Herr Zimmerschied. Endlich wird gedreht, dann kommt Corona: Wie absurd ist diese Interruptus-Situation für Sie?
Sigi Zimmerschied: Eigentlich überhaupt nicht, weil dieses ganze Projekt von der ersten Idee bis heute eine einzige Unterbrechungskette ist. Vor 12 Jahren hat Jörg Graser für mich das Drehbuch geschrieben. Dann hat man lange keine Produzenten und Fernsehanstalten gefunden, dann ist mal wieder der Finanzierungsprozess gekippt. Insofern: Bei allem, was in so einer Produktion an Katastrophen möglich ist, hat das noch gefehlt. Jetzt haben wir das auch noch eingelöst.

Wer ist dieser Kreuzeder?
Zimmerschied: Dieser Kreuzeder ist ein Ermittler im Bayerischen Wald an der tschechischen Grenze. Er hat ein Leben hinter sich, das ihn in eine Mischung aus Humanismus und Anarchie geführt hat. Er hat ein gestörtes Verhältnis zur Obrigkeit, ist trotzdem im Beamtenstatus – und führt darin ein Leben, das er als Beamter eigentlich nicht mehr führen kann. Zugleich mag er die Leute immer noch, bis hin zu den Tätern; er stellt das Täterprinzip infrage. Er führt ein Leben zwischen Fatalismus und Menschenliebe, das ihn zum Alkoholismus und in ein waches Delirium geführt hat.

Gedreht wurde schon auf einem Hof im Rottal und im Kreis Regen. Welcher Hof genau war das?

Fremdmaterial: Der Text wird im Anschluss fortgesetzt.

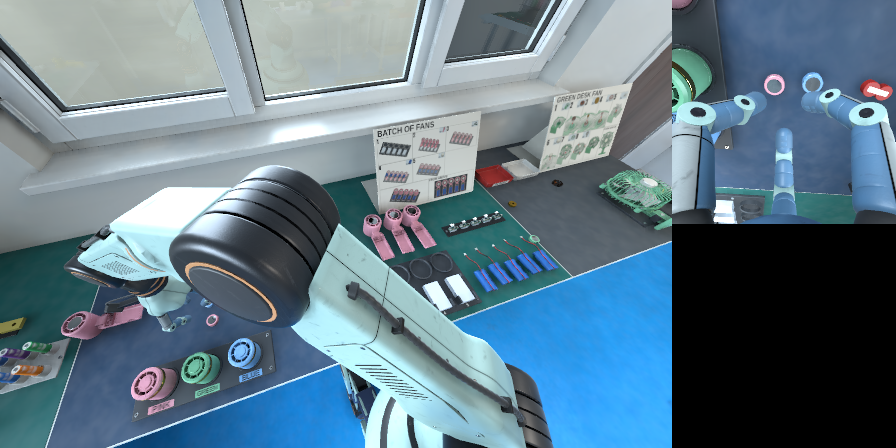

Zimmerschied: Der Hof liegt bei Falkenberg im Rottal, ein sehr schönes Motiv. Da es ein sehr alter Hof ist, an dem es keine einzige betonierte Stelle gibt, und die Drehzeit von Kälte und Nässe geprägt war, waren das teilweise Werner-Herzog-Bedingungen. Aber diese Melancholie und Endzeitstimmung kann man wahrscheinlich nirgends besser einfangen – das hat auch Joseph Vilsmaier in seinem letzten Film "Der Boandlkramer und die ewige Liebe" genutzt. Und dann waren wir im Landkreis Regen, im Gasthaus Zum Amthof in Kirchberg und in Frauenau, wo der Autor Jörg Graser daheim ist.